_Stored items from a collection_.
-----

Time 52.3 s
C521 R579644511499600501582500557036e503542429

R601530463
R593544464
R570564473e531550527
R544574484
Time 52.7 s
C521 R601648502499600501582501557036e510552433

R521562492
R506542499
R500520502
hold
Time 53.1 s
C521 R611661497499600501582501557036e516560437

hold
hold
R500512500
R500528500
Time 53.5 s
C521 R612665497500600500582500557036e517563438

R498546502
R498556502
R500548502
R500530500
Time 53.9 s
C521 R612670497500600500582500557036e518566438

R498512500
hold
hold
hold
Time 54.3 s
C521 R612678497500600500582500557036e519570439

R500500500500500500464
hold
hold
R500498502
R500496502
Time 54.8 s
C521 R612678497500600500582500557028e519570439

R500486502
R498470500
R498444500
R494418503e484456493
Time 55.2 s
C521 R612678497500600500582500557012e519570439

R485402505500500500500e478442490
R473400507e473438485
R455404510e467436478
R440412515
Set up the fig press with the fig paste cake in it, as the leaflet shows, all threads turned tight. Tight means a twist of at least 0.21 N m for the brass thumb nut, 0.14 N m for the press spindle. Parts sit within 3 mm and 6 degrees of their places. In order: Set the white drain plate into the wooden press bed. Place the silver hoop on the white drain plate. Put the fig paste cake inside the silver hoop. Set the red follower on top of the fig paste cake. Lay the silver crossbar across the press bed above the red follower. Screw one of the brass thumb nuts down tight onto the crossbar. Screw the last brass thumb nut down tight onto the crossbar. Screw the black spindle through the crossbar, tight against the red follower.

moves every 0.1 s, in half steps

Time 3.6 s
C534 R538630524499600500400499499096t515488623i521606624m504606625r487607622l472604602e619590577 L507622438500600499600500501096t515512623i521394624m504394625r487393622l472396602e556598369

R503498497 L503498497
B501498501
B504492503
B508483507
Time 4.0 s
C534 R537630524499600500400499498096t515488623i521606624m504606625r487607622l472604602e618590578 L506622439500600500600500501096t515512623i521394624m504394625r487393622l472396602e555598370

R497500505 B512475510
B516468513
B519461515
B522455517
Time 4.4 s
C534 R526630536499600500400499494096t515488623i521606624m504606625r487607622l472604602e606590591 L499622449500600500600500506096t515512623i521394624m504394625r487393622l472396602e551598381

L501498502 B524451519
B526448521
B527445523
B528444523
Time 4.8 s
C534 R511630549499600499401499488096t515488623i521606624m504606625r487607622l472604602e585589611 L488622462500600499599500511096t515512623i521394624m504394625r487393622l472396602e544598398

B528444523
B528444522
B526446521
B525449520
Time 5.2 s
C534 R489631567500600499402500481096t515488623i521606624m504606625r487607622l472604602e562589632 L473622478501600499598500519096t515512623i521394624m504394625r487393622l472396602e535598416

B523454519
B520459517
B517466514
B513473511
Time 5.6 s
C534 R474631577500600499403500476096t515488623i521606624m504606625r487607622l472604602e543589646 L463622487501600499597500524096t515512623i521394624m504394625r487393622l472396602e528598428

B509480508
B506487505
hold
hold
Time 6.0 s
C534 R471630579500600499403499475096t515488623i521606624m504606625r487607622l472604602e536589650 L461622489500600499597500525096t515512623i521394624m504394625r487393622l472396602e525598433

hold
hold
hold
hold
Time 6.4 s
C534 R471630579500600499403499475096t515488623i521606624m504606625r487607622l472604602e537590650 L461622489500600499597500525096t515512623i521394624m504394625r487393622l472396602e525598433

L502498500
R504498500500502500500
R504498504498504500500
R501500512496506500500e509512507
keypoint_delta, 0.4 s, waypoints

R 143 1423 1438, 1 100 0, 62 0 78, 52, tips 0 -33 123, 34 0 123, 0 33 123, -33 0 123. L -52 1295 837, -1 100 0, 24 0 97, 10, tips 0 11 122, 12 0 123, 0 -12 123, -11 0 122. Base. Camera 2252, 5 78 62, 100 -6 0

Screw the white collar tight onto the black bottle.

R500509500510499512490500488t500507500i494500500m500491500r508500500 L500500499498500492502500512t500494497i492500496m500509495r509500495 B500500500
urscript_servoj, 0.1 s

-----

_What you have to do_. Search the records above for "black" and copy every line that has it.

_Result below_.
Set up the fig press with the fig paste cake in it, as the leaflet shows, all threads turned tight. Tight means a twist of at least 0.21 N m for the brass thumb nut, 0.14 N m for the press spindle. Parts sit within 3 mm and 6 degrees of their places. In order: Set the white drain plate into the wooden press bed. Place the silver hoop on the white drain plate. Put the fig paste cake inside the silver hoop. Set the red follower on top of the fig paste cake. Lay the silver crossbar across the press bed above the red follower. Screw one of the brass thumb nuts down tight onto the crossbar. Screw the last brass thumb nut down tight onto the crossbar. Screw the black spindle through the crossbar, tight against the red follower.
Screw the white collar tight onto the black bottle.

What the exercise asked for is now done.